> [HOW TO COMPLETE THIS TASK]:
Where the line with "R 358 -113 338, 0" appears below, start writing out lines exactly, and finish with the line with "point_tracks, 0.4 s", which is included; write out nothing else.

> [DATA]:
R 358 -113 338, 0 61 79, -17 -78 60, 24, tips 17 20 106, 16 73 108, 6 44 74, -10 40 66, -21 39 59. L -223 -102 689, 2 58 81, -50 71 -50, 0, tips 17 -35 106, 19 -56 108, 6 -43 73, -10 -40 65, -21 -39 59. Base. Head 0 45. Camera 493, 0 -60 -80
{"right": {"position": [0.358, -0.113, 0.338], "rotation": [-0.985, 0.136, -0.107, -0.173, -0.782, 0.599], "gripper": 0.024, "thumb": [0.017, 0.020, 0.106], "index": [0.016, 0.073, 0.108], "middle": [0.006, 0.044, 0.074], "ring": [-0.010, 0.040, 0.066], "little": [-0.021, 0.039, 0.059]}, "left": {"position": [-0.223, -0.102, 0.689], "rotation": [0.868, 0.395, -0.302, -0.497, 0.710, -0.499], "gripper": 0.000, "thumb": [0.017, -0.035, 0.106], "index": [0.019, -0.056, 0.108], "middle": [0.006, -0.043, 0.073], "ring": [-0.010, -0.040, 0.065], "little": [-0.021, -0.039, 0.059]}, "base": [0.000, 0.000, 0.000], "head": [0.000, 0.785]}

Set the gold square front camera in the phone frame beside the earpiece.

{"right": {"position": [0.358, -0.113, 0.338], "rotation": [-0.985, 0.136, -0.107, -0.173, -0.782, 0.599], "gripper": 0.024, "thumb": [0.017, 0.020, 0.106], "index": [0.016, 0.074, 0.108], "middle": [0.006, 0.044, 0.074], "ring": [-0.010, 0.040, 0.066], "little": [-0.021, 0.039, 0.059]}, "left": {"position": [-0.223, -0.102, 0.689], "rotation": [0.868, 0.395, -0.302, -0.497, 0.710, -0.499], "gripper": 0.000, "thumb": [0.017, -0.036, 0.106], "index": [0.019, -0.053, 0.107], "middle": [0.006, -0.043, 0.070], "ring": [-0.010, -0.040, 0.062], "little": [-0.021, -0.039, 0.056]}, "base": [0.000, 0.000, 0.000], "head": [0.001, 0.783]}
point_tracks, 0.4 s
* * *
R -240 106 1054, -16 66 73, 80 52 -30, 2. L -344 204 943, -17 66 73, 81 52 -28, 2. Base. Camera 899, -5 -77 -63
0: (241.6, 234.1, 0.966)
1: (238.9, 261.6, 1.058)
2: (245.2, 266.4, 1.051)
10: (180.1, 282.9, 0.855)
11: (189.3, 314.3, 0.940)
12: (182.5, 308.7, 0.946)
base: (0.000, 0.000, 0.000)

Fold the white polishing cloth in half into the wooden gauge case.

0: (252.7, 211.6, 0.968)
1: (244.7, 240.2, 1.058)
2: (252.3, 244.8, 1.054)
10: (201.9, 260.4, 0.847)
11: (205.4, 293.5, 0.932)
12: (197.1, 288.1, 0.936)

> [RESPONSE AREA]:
R 358 -113 338, 0 61 79, -17 -78 60, 24, tips 17 20 106, 16 73 108, 6 44 74, -10 40 66, -21 39 59. L -223 -102 689, 2 58 81, -50 71 -50, 0, tips 17 -35 106, 19 -56 108, 6 -43 73, -10 -40 65, -21 -39 59. Base. Head 0 45. Camera 493, 0 -60 -80
{"right": {"position": [0.358, -0.113, 0.338], "rotation": [-0.985, 0.136, -0.107, -0.173, -0.782, 0.599], "gripper": 0.024, "thumb": [0.017, 0.020, 0.106], "index": [0.016, 0.073, 0.108], "middle": [0.006, 0.044, 0.074], "ring": [-0.010, 0.040, 0.066], "little": [-0.021, 0.039, 0.059]}, "left": {"position": [-0.223, -0.102, 0.689], "rotation": [0.868, 0.395, -0.302, -0.497, 0.710, -0.499], "gripper": 0.000, "thumb": [0.017, -0.035, 0.106], "index": [0.019, -0.056, 0.108], "middle": [0.006, -0.043, 0.073], "ring": [-0.010, -0.040, 0.065], "little": [-0.021, -0.039, 0.059]}, "base": [0.000, 0.000, 0.000], "head": [0.000, 0.785]}

Set the gold square front camera in the phone frame beside the earpiece.

{"right": {"position": [0.358, -0.113, 0.338], "rotation": [-0.985, 0.136, -0.107, -0.173, -0.782, 0.599], "gripper": 0.024, "thumb": [0.017, 0.020, 0.106], "index": [0.016, 0.074, 0.108], "middle": [0.006, 0.044, 0.074], "ring": [-0.010, 0.040, 0.066], "little": [-0.021, 0.039, 0.059]}, "left": {"position": [-0.223, -0.102, 0.689], "rotation": [0.868, 0.395, -0.302, -0.497, 0.710, -0.499], "gripper": 0.000, "thumb": [0.017, -0.036, 0.106], "index": [0.019, -0.053, 0.107], "middle": [0.006, -0.043, 0.070], "ring": [-0.010, -0.040, 0.062], "little": [-0.021, -0.039, 0.056]}, "base": [0.000, 0.000, 0.000], "head": [0.001, 0.783]}
point_tracks, 0.4 s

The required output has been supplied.